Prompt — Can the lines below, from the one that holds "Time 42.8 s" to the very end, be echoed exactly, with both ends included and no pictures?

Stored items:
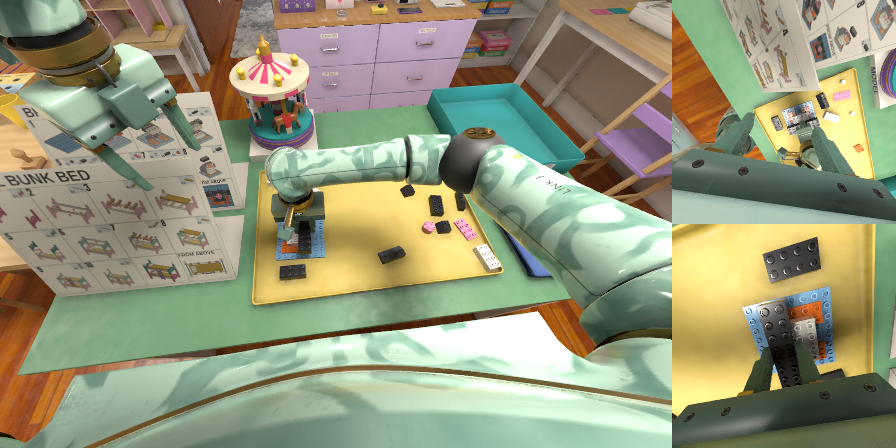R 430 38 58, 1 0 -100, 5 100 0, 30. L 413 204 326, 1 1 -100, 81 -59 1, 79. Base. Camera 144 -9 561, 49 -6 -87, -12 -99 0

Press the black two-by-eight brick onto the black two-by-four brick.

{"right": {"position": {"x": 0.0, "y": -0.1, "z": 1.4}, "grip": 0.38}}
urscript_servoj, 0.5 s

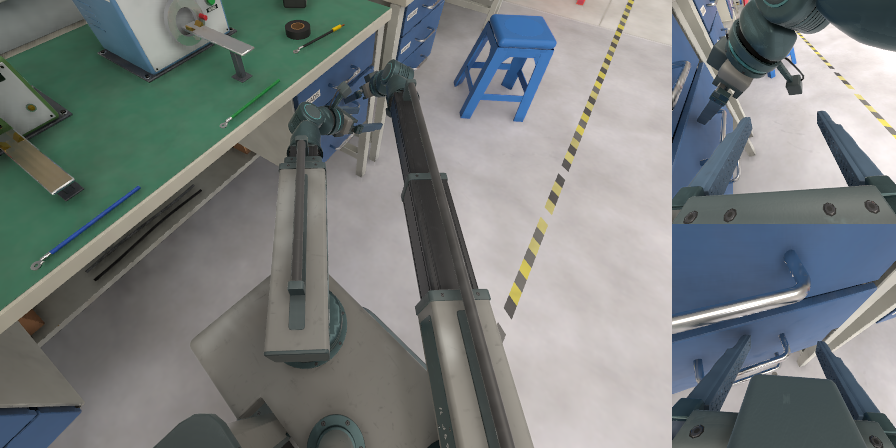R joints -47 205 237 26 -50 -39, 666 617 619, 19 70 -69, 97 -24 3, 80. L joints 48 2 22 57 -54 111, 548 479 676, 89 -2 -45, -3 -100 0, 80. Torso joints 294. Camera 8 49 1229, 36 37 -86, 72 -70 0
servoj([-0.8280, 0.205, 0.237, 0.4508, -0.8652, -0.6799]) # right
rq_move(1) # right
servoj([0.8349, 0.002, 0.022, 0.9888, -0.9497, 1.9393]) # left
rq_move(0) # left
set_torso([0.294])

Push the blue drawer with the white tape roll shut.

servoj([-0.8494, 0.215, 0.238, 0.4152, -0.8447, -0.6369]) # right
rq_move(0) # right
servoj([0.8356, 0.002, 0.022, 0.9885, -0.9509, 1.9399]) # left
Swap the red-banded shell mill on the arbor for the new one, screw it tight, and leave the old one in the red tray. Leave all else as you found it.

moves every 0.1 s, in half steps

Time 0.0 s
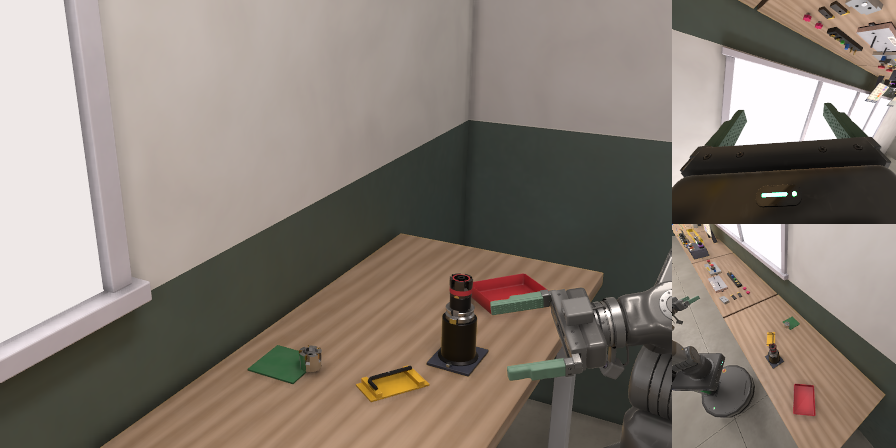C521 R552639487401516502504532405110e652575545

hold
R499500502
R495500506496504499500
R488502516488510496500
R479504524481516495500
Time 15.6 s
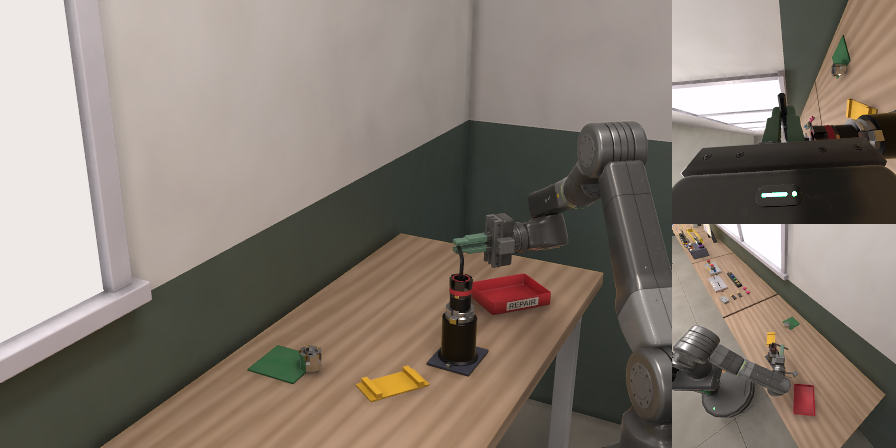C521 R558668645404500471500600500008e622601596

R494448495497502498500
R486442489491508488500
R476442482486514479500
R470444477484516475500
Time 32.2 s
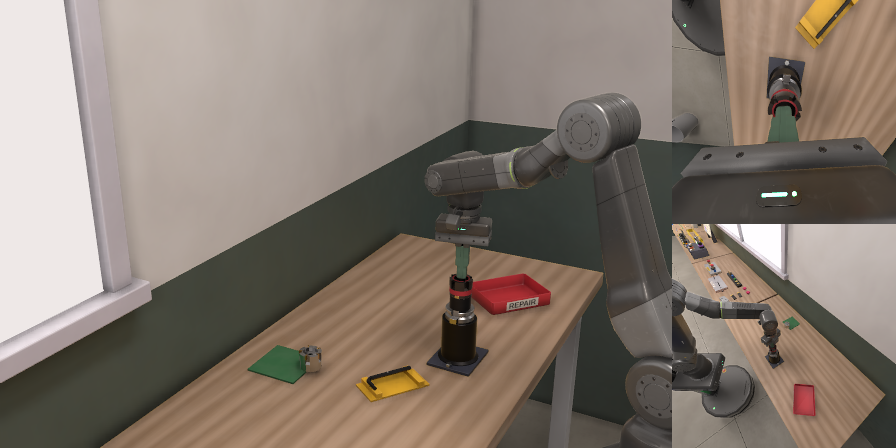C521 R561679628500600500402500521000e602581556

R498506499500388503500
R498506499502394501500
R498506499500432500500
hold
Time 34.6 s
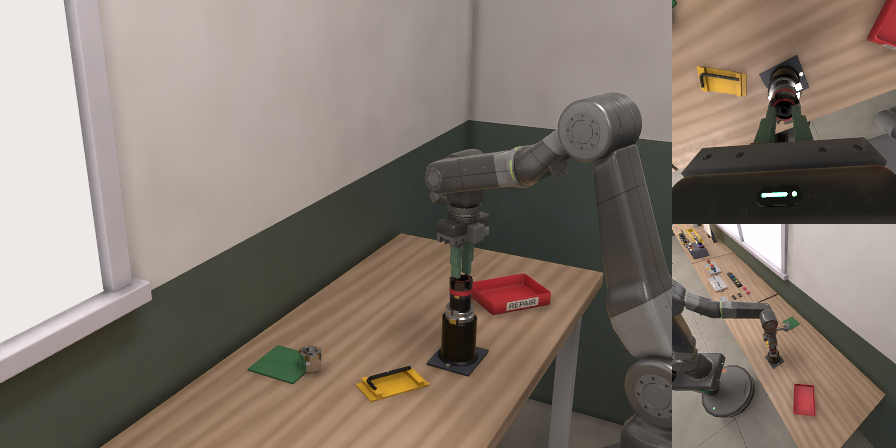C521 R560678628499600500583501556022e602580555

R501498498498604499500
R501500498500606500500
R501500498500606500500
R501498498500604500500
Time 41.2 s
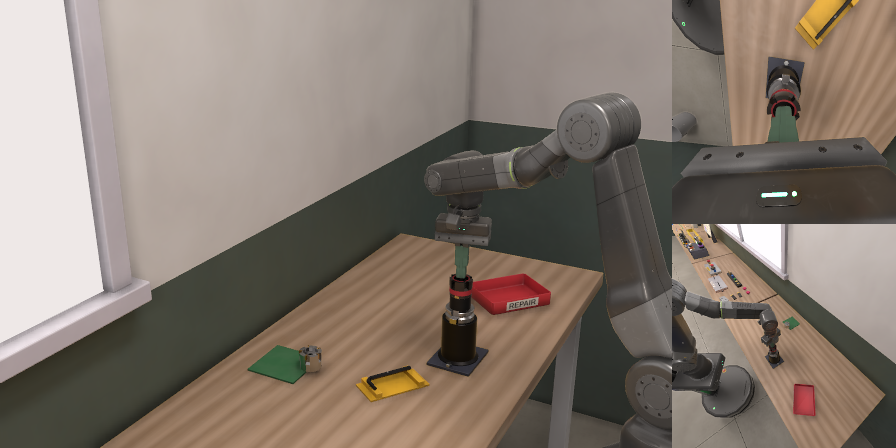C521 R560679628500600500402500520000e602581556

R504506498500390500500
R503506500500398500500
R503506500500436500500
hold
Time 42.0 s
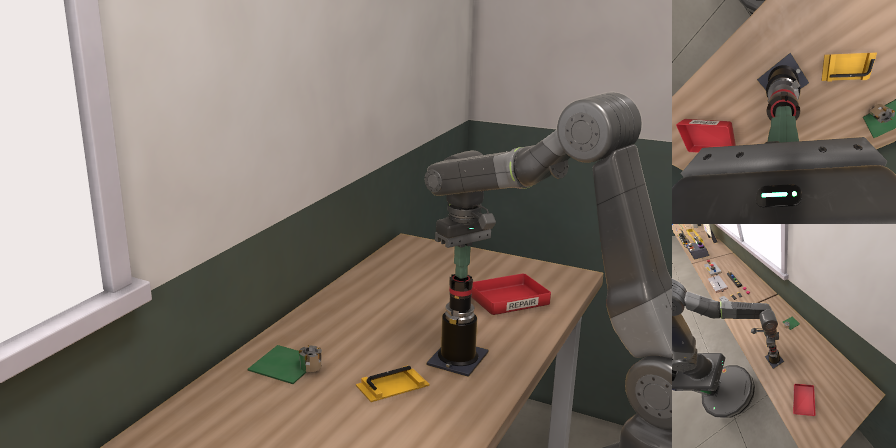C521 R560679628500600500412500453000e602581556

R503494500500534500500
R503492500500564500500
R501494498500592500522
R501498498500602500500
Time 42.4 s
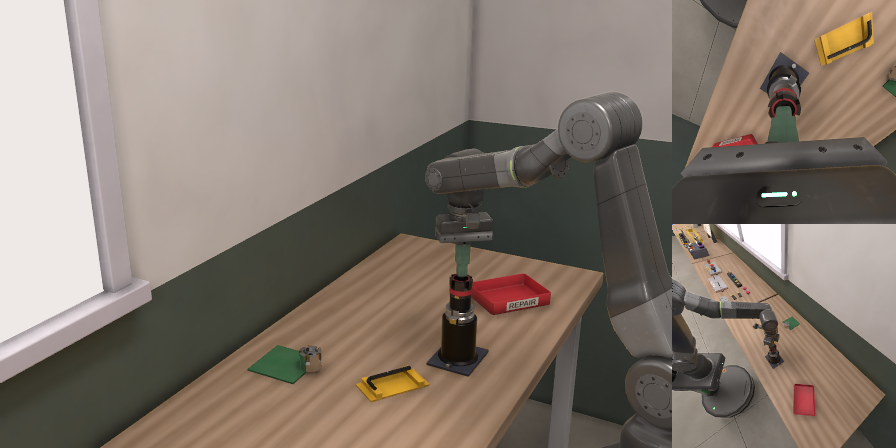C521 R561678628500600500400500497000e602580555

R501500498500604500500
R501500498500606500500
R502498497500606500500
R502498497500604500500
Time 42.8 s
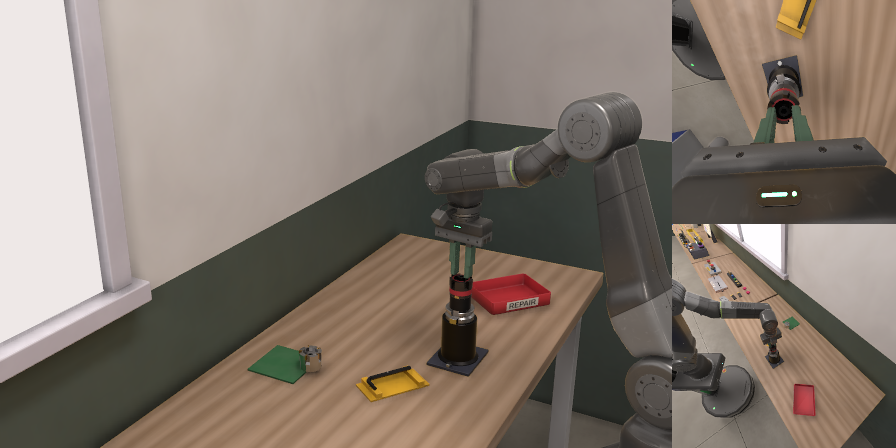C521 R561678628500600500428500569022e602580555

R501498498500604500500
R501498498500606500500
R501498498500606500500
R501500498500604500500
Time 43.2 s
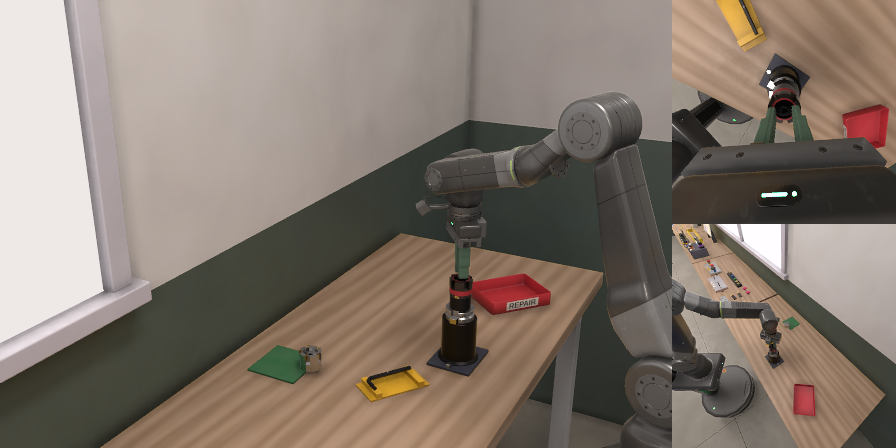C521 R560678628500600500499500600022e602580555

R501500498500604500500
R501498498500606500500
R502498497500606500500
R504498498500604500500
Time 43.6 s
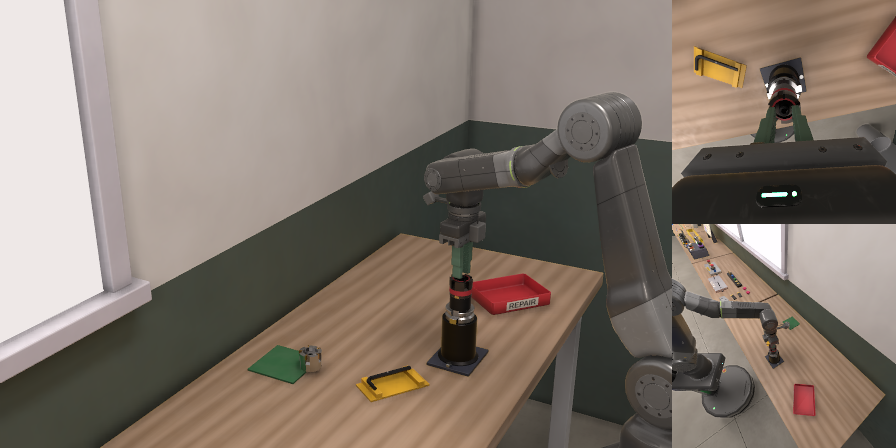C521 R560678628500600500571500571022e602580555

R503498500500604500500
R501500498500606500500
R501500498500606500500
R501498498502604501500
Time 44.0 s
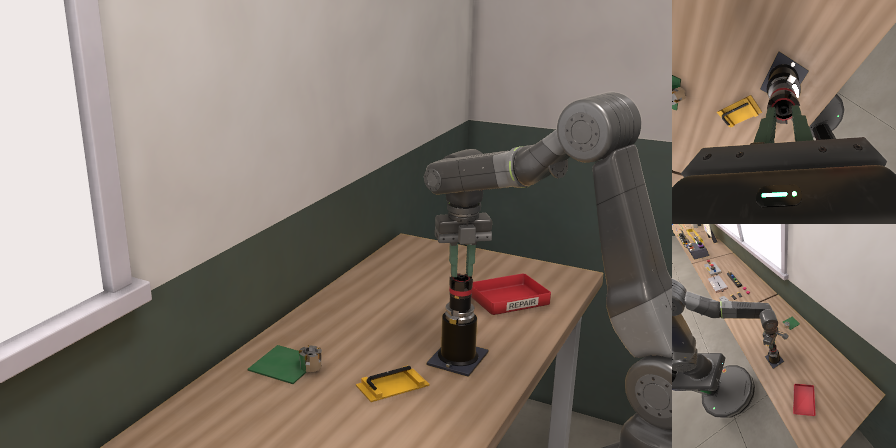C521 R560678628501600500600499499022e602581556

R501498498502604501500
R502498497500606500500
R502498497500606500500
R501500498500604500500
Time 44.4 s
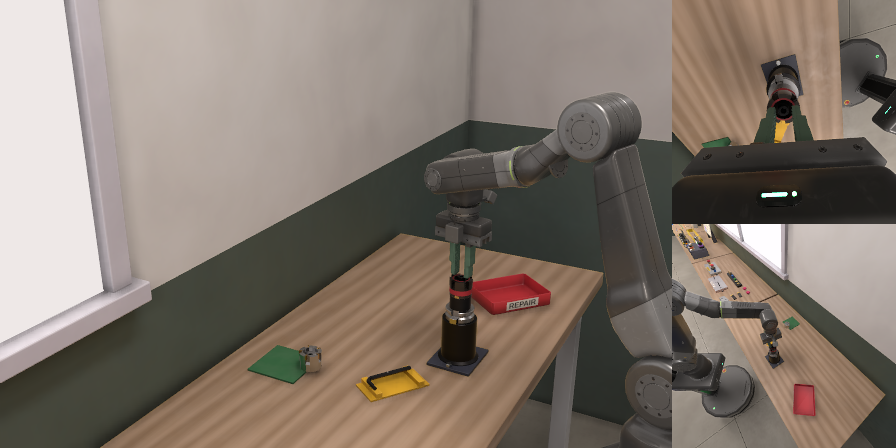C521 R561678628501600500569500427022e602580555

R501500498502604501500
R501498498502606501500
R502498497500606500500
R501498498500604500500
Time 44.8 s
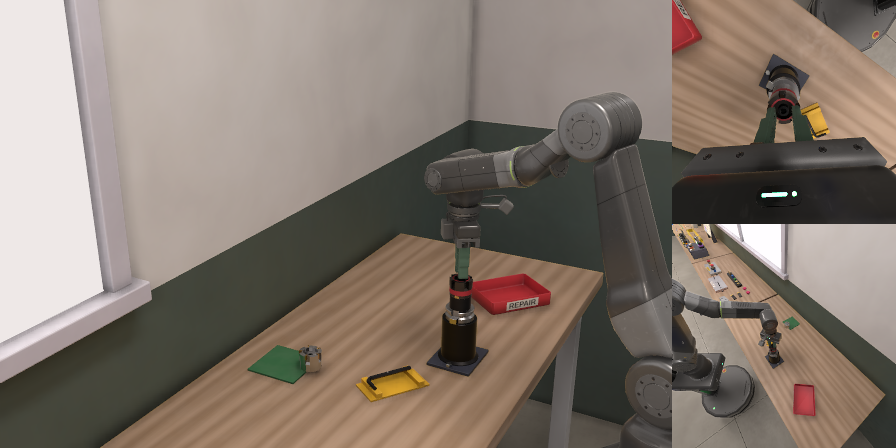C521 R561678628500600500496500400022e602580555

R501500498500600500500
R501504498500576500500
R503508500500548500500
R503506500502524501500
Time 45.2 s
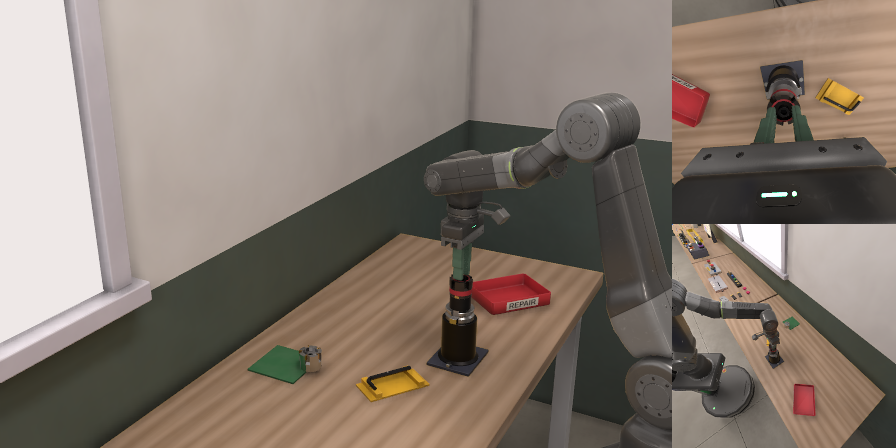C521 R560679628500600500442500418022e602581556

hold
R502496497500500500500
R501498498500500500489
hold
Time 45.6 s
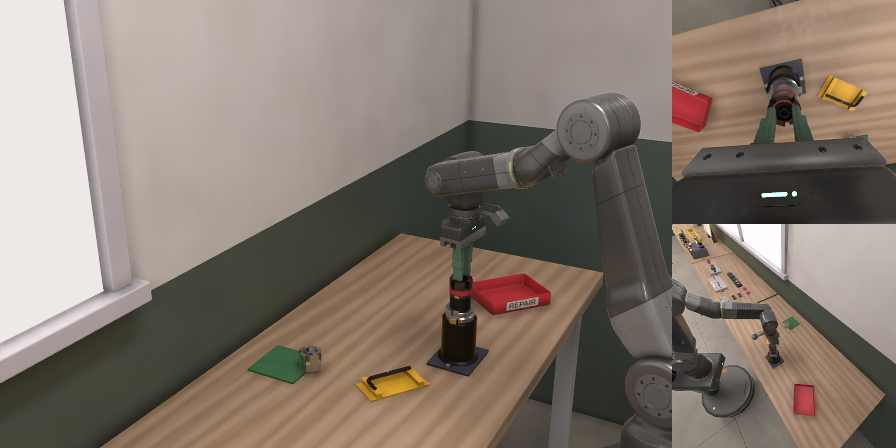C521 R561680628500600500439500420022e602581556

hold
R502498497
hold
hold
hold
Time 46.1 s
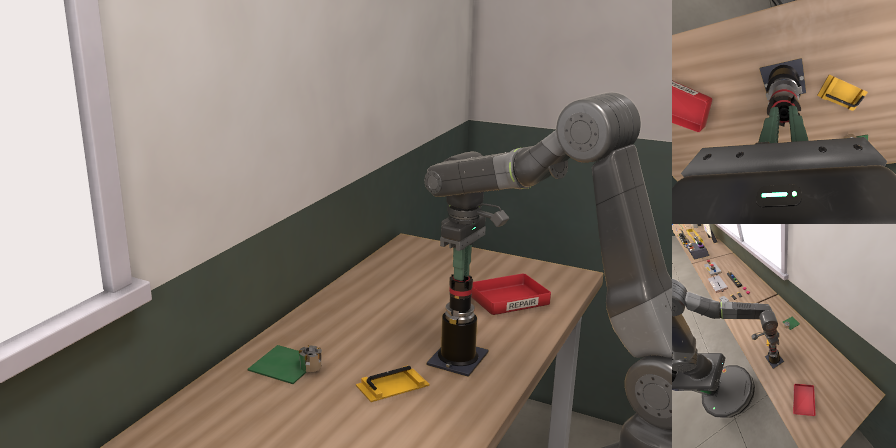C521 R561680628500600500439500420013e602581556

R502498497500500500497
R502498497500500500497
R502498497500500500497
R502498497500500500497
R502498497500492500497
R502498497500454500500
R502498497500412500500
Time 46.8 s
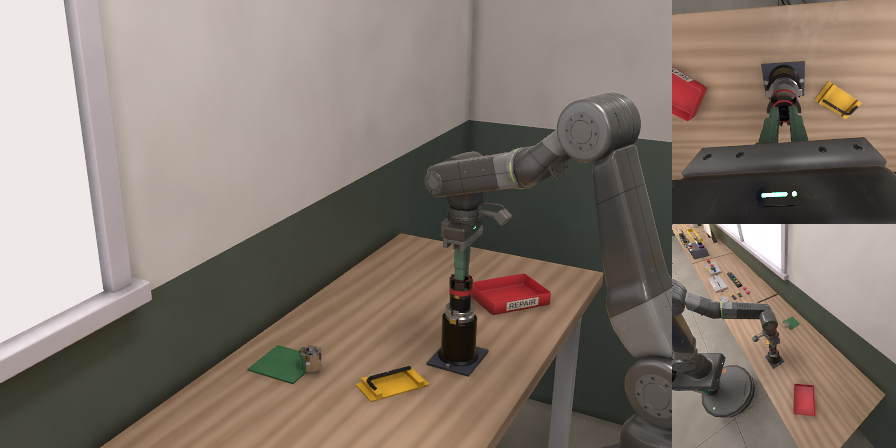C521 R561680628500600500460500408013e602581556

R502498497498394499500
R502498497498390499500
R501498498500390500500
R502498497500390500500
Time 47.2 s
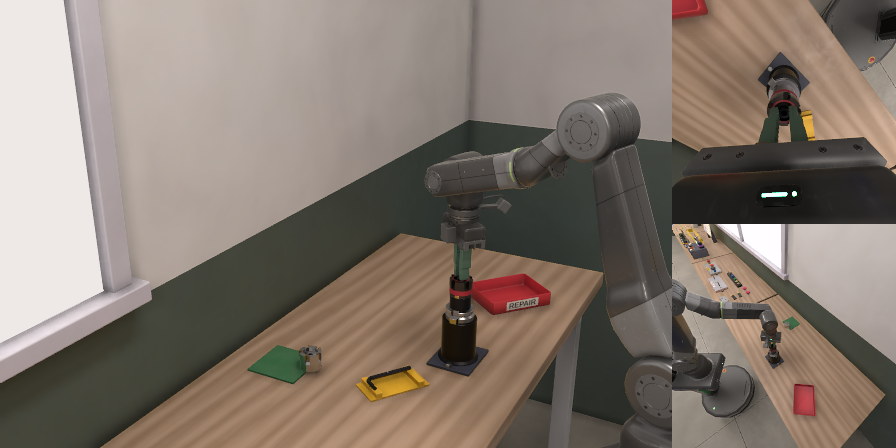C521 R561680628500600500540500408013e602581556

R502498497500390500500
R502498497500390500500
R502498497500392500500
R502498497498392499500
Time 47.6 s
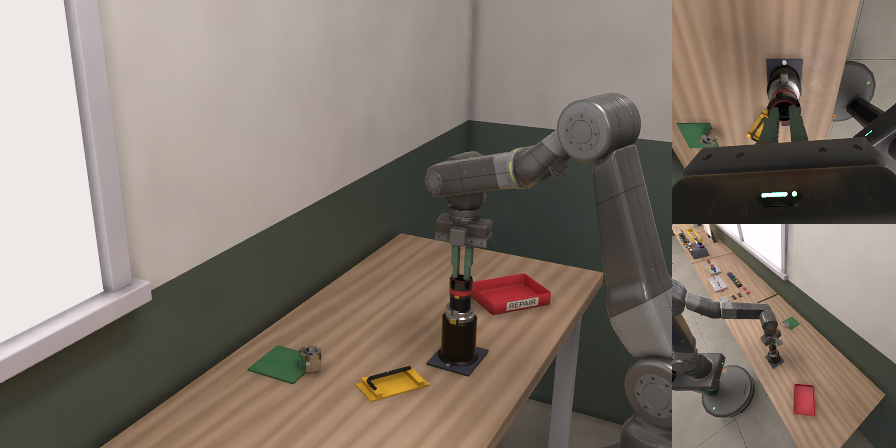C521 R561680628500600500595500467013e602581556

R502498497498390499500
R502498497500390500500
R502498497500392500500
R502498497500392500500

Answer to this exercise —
Time 42.8 s
C521 R561678628500600500428500569022e602580555

R501498498500604500500
R501498498500606500500
R501498498500606500500
R501500498500604500500
Time 43.2 s
C521 R560678628500600500499500600022e602580555

R501500498500604500500
R501498498500606500500
R502498497500606500500
R504498498500604500500
Time 43.6 s
C521 R560678628500600500571500571022e602580555

R503498500500604500500
R501500498500606500500
R501500498500606500500
R501498498502604501500
Time 44.0 s
C521 R560678628501600500600499499022e602581556

R501498498502604501500
R502498497500606500500
R502498497500606500500
R501500498500604500500
Time 44.4 s
C521 R561678628501600500569500427022e602580555

R501500498502604501500
R501498498502606501500
R502498497500606500500
R501498498500604500500
Time 44.8 s
C521 R561678628500600500496500400022e602580555

R501500498500600500500
R501504498500576500500
R503508500500548500500
R503506500502524501500
Time 45.2 s
C521 R560679628500600500442500418022e602581556

hold
R502496497500500500500
R501498498500500500489
hold
Time 45.6 s
C521 R561680628500600500439500420022e602581556

hold
R502498497
hold
hold
hold
Time 46.1 s
C521 R561680628500600500439500420013e602581556

R502498497500500500497
R502498497500500500497
R502498497500500500497
R502498497500500500497
R502498497500492500497
R502498497500454500500
R502498497500412500500
Time 46.8 s
C521 R561680628500600500460500408013e602581556

R502498497498394499500
R502498497498390499500
R501498498500390500500
R502498497500390500500
Time 47.2 s
C521 R561680628500600500540500408013e602581556

R502498497500390500500
R502498497500390500500
R502498497500392500500
R502498497498392499500
Time 47.6 s
C521 R561680628500600500595500467013e602581556

R502498497498390499500
R502498497500390500500
R502498497500392500500
R502498497500392500500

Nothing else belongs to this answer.